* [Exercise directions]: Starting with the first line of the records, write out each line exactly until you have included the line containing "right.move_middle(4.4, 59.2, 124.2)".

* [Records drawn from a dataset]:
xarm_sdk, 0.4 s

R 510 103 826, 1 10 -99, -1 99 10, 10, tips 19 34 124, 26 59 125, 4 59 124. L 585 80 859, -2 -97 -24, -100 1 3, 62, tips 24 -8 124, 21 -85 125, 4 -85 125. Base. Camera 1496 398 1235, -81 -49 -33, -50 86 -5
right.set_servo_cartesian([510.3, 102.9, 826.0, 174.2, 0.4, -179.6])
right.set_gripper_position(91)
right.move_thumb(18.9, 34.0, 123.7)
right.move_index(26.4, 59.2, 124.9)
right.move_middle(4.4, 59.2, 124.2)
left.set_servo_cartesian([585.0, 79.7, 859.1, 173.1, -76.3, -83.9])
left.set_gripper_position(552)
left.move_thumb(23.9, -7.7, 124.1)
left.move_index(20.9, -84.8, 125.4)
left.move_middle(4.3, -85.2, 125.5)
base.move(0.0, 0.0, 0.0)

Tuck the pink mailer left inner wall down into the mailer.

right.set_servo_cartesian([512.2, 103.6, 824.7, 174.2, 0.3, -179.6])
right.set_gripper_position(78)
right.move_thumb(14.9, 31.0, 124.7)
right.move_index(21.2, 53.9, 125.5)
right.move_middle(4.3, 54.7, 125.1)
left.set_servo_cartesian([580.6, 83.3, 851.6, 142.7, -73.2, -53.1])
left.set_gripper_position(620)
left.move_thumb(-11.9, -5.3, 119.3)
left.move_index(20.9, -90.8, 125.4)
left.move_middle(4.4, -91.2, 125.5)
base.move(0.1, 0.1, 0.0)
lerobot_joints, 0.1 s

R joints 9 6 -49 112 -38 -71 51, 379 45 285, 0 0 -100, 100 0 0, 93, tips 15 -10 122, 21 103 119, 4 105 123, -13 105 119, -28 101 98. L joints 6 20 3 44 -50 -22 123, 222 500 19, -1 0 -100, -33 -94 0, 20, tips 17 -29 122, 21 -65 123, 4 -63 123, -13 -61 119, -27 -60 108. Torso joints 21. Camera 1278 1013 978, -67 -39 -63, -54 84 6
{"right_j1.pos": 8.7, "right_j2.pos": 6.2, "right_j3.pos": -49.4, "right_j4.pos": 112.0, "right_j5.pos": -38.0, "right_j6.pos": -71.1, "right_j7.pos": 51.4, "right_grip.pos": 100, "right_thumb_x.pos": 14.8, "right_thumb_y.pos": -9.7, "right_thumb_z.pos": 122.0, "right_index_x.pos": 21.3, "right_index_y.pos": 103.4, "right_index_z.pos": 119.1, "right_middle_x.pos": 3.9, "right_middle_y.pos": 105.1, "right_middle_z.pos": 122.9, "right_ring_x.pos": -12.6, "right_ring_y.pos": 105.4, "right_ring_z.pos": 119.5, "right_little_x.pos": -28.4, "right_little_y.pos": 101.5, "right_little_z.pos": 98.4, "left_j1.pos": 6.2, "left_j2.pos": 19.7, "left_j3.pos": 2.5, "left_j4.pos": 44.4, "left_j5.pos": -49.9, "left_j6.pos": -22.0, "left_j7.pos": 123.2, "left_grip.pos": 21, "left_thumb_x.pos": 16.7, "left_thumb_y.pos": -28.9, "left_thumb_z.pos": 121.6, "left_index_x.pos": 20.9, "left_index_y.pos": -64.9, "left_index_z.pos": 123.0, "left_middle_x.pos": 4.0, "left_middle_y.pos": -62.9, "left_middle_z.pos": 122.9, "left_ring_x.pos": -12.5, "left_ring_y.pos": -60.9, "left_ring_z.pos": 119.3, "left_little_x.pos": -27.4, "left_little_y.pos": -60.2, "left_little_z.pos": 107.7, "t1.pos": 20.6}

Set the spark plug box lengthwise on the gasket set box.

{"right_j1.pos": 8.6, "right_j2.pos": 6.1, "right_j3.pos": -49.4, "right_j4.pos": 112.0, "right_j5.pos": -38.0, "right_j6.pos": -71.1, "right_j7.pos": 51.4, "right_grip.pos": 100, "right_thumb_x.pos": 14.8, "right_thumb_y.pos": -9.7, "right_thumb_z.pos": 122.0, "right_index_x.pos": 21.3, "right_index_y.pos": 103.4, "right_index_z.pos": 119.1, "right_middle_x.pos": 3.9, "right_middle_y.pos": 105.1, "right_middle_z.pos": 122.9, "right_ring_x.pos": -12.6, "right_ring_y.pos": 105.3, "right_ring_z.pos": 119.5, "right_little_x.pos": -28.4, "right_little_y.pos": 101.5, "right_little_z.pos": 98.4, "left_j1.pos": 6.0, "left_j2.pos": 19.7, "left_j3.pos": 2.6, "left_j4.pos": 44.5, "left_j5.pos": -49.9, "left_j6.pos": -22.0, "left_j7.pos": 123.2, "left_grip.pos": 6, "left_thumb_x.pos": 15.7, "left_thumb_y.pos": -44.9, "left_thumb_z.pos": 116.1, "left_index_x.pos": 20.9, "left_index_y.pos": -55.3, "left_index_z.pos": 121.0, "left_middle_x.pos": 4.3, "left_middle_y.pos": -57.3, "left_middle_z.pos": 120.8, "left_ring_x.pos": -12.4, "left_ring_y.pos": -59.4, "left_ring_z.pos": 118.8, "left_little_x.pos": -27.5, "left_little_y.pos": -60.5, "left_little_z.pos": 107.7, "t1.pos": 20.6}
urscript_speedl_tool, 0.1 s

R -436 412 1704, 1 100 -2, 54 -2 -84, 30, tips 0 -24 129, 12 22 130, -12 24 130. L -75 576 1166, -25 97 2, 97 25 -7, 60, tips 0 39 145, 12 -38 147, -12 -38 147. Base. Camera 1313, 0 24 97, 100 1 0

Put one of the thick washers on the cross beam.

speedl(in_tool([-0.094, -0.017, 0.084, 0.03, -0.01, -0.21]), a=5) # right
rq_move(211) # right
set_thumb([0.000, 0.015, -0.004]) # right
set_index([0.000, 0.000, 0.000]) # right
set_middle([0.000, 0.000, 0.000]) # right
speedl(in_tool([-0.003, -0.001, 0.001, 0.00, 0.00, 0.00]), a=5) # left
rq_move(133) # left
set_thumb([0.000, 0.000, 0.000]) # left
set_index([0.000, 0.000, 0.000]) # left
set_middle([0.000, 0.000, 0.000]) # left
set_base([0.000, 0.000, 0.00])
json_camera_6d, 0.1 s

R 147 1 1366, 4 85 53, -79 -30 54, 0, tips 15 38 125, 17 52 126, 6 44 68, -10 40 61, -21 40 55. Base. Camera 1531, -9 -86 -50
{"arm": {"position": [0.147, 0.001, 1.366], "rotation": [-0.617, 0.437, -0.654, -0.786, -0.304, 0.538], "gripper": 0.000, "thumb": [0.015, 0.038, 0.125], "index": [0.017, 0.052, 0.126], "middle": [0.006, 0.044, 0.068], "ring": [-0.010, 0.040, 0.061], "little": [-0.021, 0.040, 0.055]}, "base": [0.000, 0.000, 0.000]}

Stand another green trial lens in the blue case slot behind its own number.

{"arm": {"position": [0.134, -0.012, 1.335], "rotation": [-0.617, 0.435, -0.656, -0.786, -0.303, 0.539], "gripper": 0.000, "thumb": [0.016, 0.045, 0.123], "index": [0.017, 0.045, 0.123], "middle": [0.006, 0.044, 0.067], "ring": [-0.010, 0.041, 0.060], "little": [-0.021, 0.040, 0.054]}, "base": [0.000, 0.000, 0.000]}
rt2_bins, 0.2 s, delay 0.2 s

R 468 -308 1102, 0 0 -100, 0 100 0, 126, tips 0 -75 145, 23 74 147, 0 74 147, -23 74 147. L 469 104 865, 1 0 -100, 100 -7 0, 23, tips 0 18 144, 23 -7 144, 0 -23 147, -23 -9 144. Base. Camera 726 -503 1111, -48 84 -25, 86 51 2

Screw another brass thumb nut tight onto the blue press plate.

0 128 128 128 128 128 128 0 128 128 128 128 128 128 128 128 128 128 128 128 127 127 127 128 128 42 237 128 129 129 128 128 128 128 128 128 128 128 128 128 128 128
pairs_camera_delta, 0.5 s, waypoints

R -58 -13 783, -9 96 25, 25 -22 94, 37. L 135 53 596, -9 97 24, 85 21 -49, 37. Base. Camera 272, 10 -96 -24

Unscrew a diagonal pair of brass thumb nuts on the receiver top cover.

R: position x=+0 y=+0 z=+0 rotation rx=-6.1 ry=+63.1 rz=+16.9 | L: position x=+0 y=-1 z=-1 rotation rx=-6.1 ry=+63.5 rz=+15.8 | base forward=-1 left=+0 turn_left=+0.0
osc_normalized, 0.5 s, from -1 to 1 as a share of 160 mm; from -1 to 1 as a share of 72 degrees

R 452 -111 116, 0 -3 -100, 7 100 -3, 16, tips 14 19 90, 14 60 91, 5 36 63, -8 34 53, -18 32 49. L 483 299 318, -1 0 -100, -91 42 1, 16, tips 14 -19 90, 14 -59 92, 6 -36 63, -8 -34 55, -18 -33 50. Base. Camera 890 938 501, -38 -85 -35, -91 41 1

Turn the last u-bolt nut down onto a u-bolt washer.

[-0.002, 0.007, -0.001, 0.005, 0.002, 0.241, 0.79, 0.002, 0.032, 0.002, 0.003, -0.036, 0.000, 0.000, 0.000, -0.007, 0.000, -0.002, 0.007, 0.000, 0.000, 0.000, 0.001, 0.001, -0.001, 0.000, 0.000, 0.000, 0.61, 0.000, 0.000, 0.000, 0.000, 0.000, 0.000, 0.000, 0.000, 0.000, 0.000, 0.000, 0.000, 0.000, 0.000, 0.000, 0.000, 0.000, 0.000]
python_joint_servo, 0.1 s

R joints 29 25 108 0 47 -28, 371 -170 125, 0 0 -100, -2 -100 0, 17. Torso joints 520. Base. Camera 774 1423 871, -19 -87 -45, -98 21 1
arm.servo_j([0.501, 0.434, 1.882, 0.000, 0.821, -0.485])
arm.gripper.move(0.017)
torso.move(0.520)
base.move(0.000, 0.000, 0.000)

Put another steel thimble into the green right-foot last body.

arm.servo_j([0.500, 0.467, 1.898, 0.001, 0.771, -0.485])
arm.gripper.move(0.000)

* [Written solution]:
xarm_sdk, 0.4 s

R 510 103 826, 1 10 -99, -1 99 10, 10, tips 19 34 124, 26 59 125, 4 59 124. L 585 80 859, -2 -97 -24, -100 1 3, 62, tips 24 -8 124, 21 -85 125, 4 -85 125. Base. Camera 1496 398 1235, -81 -49 -33, -50 86 -5
right.set_servo_cartesian([510.3, 102.9, 826.0, 174.2, 0.4, -179.6])
right.set_gripper_position(91)
right.move_thumb(18.9, 34.0, 123.7)
right.move_index(26.4, 59.2, 124.9)
right.move_middle(4.4, 59.2, 124.2)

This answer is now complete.